Travels in the American Southwest

Day 1

Arrived at our departure airport at 5:30 AM and went through a most thorough security screening. Times sure have changed at airports. American Airlines staff shook their heads in disbelief at our final destination. "Quebec City? WHY?" Our simple answer was that it's Carnival time - Just like Rio only without bikinis and thongs on public display! Who cares if the temperature is double digits below zero on the fahrenheit scale. Passed Canadian Customs after being shuffled into the non-resident arrival section where our bags were subjected to an x-ray machine yet again. Seems they were looking for firearms and illegal drugs. Anything which looks at all suspicious required the bags to be opened and hand-searched. MSO and I were lucky; Only two of our four bags had to be opened and searched. Seems that the x-ray search doesn't like batteries nor a commercial hand-warmer product. Hailed a cab for a 20 minute ride to Quebec City. Our driver was Guy-Jean, a 54 year old rodeo clown. We were spellbound with his stories of rodeos and the Calgary Stampede. He apologized that his English was so poor. He learned the tongue when he was 50! His pronunciation and grammar were better than a number of people I know who speak only English!

Our first night was at the local Hilton. It featured a room on the smallish side but the view from the 16th floor made up for the room's lack of spaciousness. Our window overlooked Old City and the iceberg-filled St. Lawrence River stretching beyond the famous Le Chateau Frontenac. This would make a fine base for our first day's explorations of Quebec's Carnival whose mascot is Bonhomme, a roly-poly snowman. Statues and posters of him are everywhere in the city with the "real" Bonhomme making public appearances at the various Carnival sites.

He "lives" in a palace completely constructed of blocks of ice. (Not to be confused with the Ice Hotel located 45 minutes outside the city. The Ice Hotel would provide our lodging the following night.) Constantly changing colored spotlights illuminate the castle in hues of red, blue, yellow, green, white and variations in between including a psychedelic pattern that could have been designed by Peter Maxx.

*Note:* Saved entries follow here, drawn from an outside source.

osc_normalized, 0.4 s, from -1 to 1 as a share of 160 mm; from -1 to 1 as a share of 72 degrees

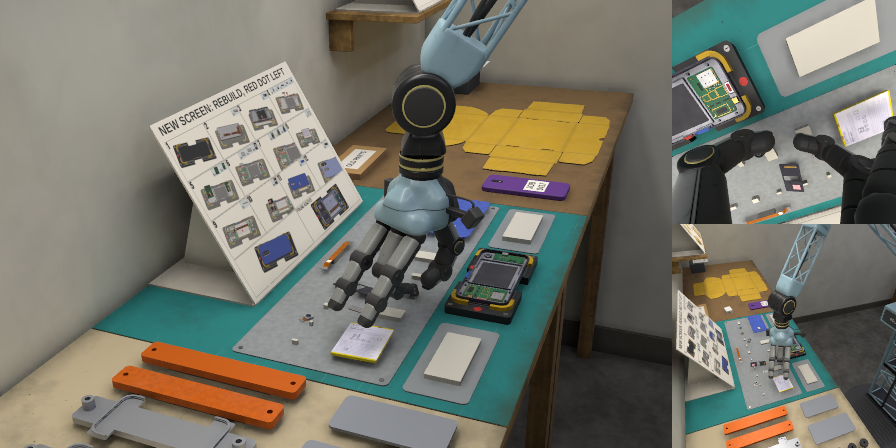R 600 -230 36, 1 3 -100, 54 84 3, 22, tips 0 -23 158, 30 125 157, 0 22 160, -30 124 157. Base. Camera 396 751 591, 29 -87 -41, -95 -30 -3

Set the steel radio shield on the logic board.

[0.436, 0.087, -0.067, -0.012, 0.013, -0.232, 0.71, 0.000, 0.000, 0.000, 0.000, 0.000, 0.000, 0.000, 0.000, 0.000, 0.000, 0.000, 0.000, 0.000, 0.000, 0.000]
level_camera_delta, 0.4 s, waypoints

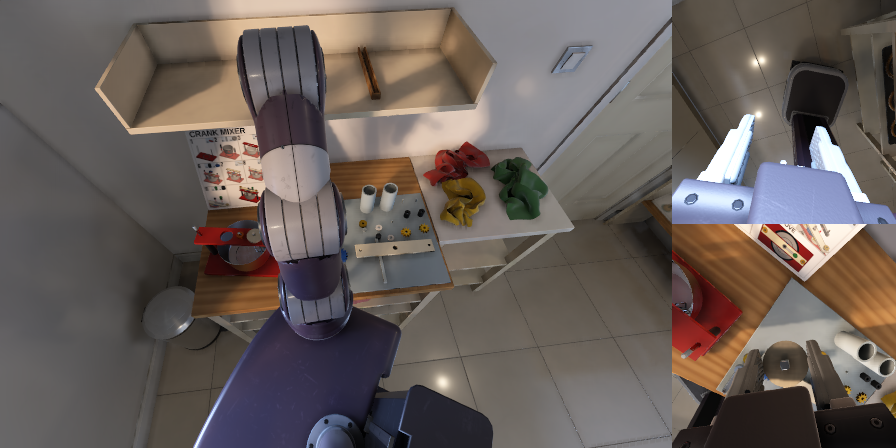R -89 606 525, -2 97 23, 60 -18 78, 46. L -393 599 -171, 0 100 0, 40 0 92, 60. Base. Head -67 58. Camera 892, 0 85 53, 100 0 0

MSO and I toured Bonhomme's home, marveling at the ice sculptures displayed in the two-room castle. Among them was a grizzly bear standing erect in attack mode and a stag's head mounted as a trophy over the ice fireplace.


The sun had set hours earlier and the combination of a very early day and no substantial food found us scouting out restaurants in Old City. We settled on Le Figaro simply because unlike other places we'd passed, we weren't accosted by employees trying to drag us in to their restaurant. Old world charm and fine cuisine are apt synonyms for Le Figaro. I enjoyed the veal medallions with a marsalla sauce while MSO decided on one of her favorites - steak tartar. Our server looked up. "You realize that's raw meat?" MSO smiled, nodding. Just to make sure that she knew what she was getting, our server brought out a small sample of the tartar which MSO pronounced as delicious. Fully sated, we strolled back to the hotel making plans for Day 2 - and our upcoming night at the famed Ice Hotel.